岡山県吉備中央町の浄水場で有機フッ素化合物PFASが検出された問題です。町が公費で実施した血液検査の結果の説明会が2月16日に開かれ、住民から不安の声があがりました。

説明会は2024年、検査を受けた住民ら709人を対象に一部非公開で開かれ約160人が参加。結果の解析を行う岡山大学の頼藤貴志教授が報告しました。

(岡山大学疫学・衛生学分野 頼藤貴志教授)
「土壌調査からも想定される通り、PFOAの値が高いという結果だった」

2023年、吉備中央町の円城浄水場から有害性が指摘されている有機フッ素化合物PFASが国の暫定目標値を超えて検出された問題。町は24年11月から全国で初めて公費による血液検査を実施し、その結果、検査を受けた約9割の人がアメリカのガイドラインで示されている指針値を上回って検出されました。

16日の説明会では、検査対象となっている7種類のPFASの中で最も数値が高かったPFOAの平均値について、円城浄水場の水を飲用した人は飲用していない人と比較して、50倍以上だったことが報告されました。
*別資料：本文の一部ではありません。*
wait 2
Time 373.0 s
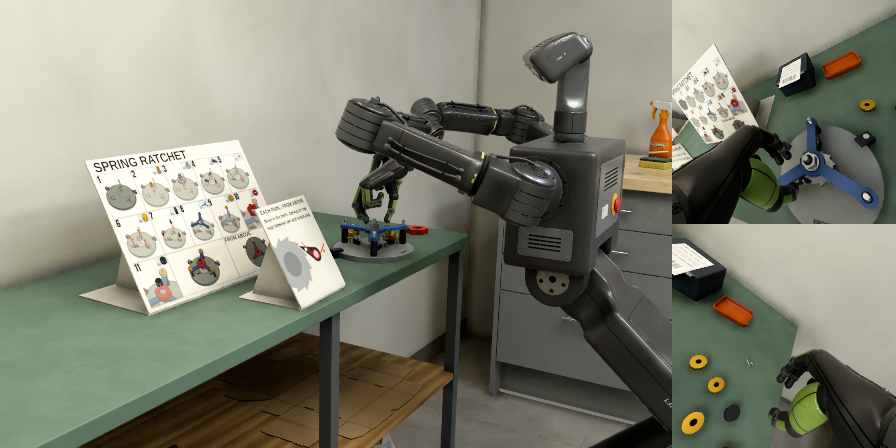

また、円城浄水場がある地区に住む人が最も高く、次いで通勤などで浄水場の水を飲む人で高く検出されたということです。

(岡山大学疫学・衛生学分野 頼藤貴志教授)
「半減期(数値が半分になる期間)は5年かかると言われているのでなかなか1年で下がることはない。体内のPFOAの数値が高くて心配だと思う。時間はかかるが下がるのを待つしかない」

PFASの健康被害について国は明確な基準を定めておらず、町は5年後に再度血液検査を実施する方針を示していますが、説明会に参加した住民からは不安の声が多く聞かれました。

(参加した住民は)
「自分自身のさほど不安はないが子供たちの濃度が高いことが10年後、20年後に子供が出産した時にその子どもに影響がないのかなどがいくら数値(の説明)を聞いても不安は全然消えない」
「今後のことが大事なので少なくとも町がどれだけプランを持って対応できるかということに尽きるので、物足りなさは感じられた」

頼藤教授は今回の結果や住民が水を飲用した期間などを調べた調査票をもとに、PFASの血中濃度と健康被害との関連性を3月末までに評価したいとしています。